The manner in which Creation Club makes itself known is an affront, as well. Creation Club was launched alongside a recent bug fix patch, so it was not optional to download, nor can you opt out if you don't want to use it. Not only that, but it also downloads every mod on the Creation Club onto your hard drive, whether you purchase them or not. I call that invasion of privacy, not to mention "illegal." Nowhere in the EULA did I recall agreeing to my hard drive being invaded.

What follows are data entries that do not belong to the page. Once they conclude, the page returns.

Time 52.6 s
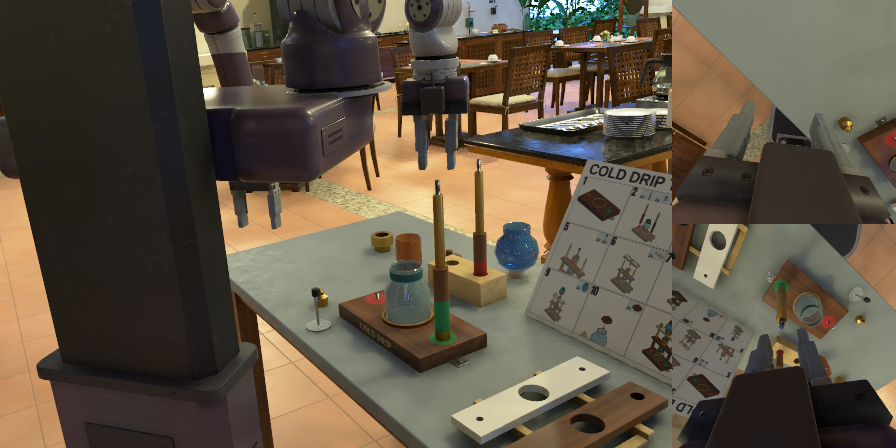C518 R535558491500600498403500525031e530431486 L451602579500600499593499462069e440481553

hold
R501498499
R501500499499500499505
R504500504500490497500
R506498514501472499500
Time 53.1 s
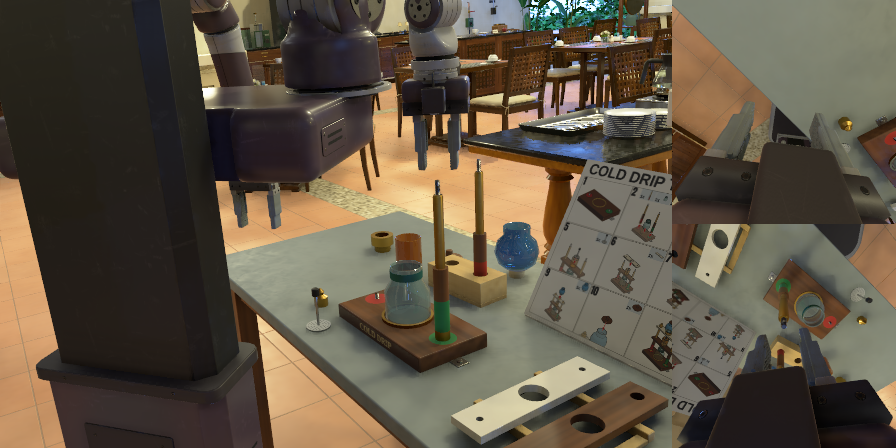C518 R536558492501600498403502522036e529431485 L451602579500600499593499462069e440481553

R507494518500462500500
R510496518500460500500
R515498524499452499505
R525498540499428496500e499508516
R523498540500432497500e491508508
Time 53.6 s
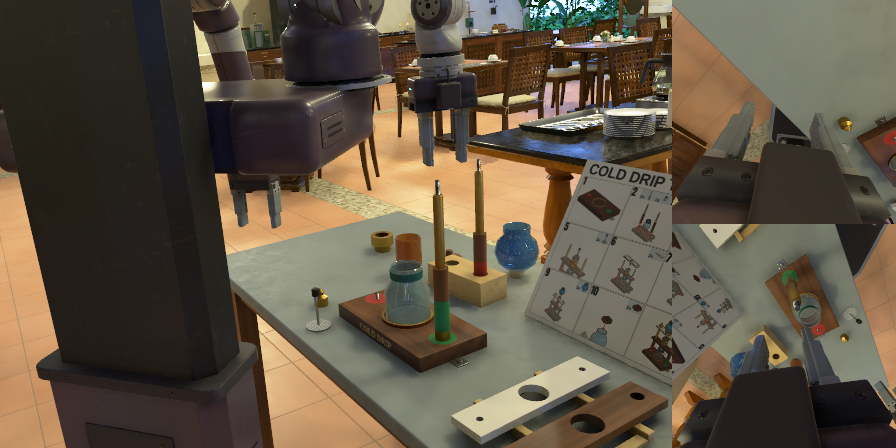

There appears to be a disconnect between him and his development team. Community Administrators on the Bethesda Forums say the preloaded files are a bug, but Pete Hines says it's intended. He also says they will not ever support F4SE or LOOT, when their people on the forums say they are willing to work and see it fixed.
I think the evidence is clear. How Pete Hines was made Head of Public Relations is one of the great mysteries of the universe. There is nothing PR about him. It seems he is simply blasting at everyone who calls him out on double-talk. I'd hate to see him become a medical professional, because if this is how he treats the community, I'd hate to see his bedside manner.
Thus, I propose we replace Mr. Hines as Head of PR with someone who understands the community more, who will work with us to resolve issues, who understands us. We want to keep playing games we love, and we want Bethesda to continue delivering these epic worlds. I implore you: stick to managing the company, Mr. Hines. Leave the community to those who understand it.